Сергей Чупринин - Признательные показания. Тринадцать портретов, девять пейзажей и два автопортрета
Обзор книги Сергей Чупринин - Признательные показания. Тринадцать портретов, девять пейзажей и два автопортрета
Сергей Иванович Чупринин
Признательные показания. Тринадцать портретов, девять пейзажей и два автопортрета
От автора
Эта книга вызывающе антифилологична.
Ведь для филолога что главное?
Слова на бумаге. Произведение. Текст.
И еще раз: текст.
Все остальное — жизнь писателя, его миропонимание и свойства личности, обстоятельства времени и места — филологу интересно лишь в той степени, в какой они проявились в тексте и что-то в нем объясняют.
А мне интересны прежде всего сами писатели. И литература предстает для меня не миром произведений, но миром писателей. Их расхождений и сближений, их увлечений и причуд, их предрассудков и фобий. Их характеров.
На вопрос, что же самое важное за шестьдесят с лишним лет узнал я о жизни, я обычно отвечаю: то, что люди — очень разные.
И писатели тоже.
Литературное произведение при таком взгляде открывается не как самоценный перл творения, но как всего лишь одно из проявлений суверенной и неповторимой личности автора, как производное от вот именно что обстоятельств времени и места.
Это для филолога неправильно. И, может быть, даже непрофессионально.
Но почему бы мне не быть неправильным?
«Как овечка черной шерсти, я не зря живу свой век — оттеняю совершенство безукоризненных коллег».
На этом месте по этикету компьютерного века должен появится смайлик. Вот он::))
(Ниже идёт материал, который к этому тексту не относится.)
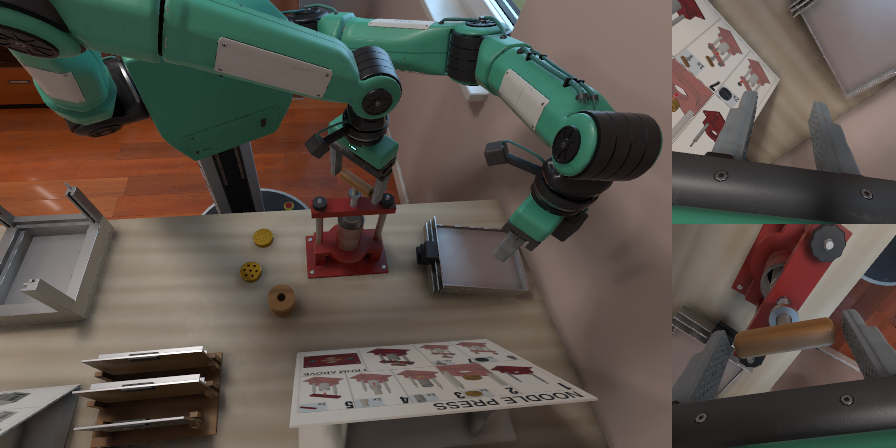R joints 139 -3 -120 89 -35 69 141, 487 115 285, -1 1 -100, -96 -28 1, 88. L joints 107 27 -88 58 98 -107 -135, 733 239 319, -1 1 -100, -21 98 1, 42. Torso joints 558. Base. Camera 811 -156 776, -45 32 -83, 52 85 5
А дальше можно опять почти всерьез. «Признательные показания» — никакая не монография с «длинной мыслью», а сборник статей, писавшихся в разные годы и по разным поводам. Пестрых — словно мир писателей, мир литературы.
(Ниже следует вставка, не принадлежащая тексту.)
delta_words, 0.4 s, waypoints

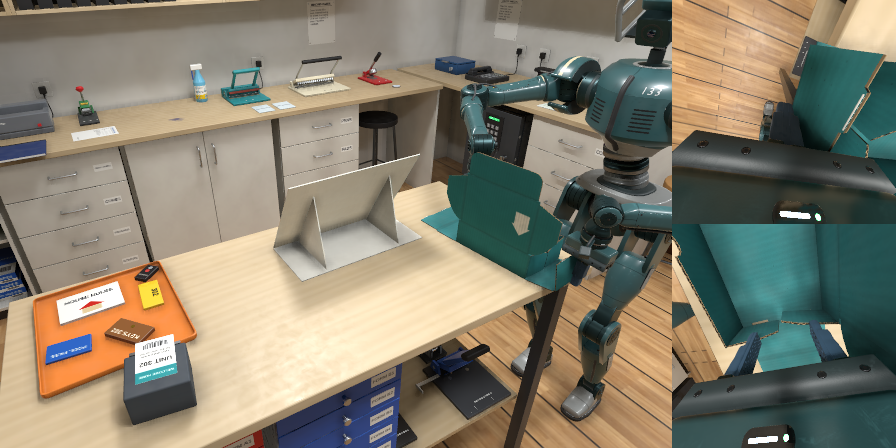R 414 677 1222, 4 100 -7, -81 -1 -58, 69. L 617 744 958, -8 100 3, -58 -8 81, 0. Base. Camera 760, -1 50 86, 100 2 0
Тем, надеюсь, и интересных.
Как проявление суверенной и неповторимой:) личности их автора, как производное от обстоятельств времени и места, в какие нам выпало жить.
Словом, признательные показания, как и было сказано.
Портреты
Разночинец: Николай Успенский
Когда в ночь на 21 октября 1889 года Николай Васильевич Успенский перерезал себе горло тупым перочинным ножом подле одного из домов Смоленского рынка, где ютился нищенствующий московский люд, солидные литературные журналы никак не откликнулись на кончину писателя, а издания помельче проводили его в последний путь то ли сокрушенным вздохом, то ли риторическим вопросом:
«Многие ли из современной публики, не говорим уже, читали, но хотя бы слышали об этом писателе?» («Новости», 1889, № 295).
На риторические вопросы отвечать не принято. Но задуматься о страдальческой участи «одного из первых и крупнейших народных писателей» России, как назвал Успенского И. А. Бунин, наверное, стоит даже сейчас — спустя сто с лишним лет со дня его смерти.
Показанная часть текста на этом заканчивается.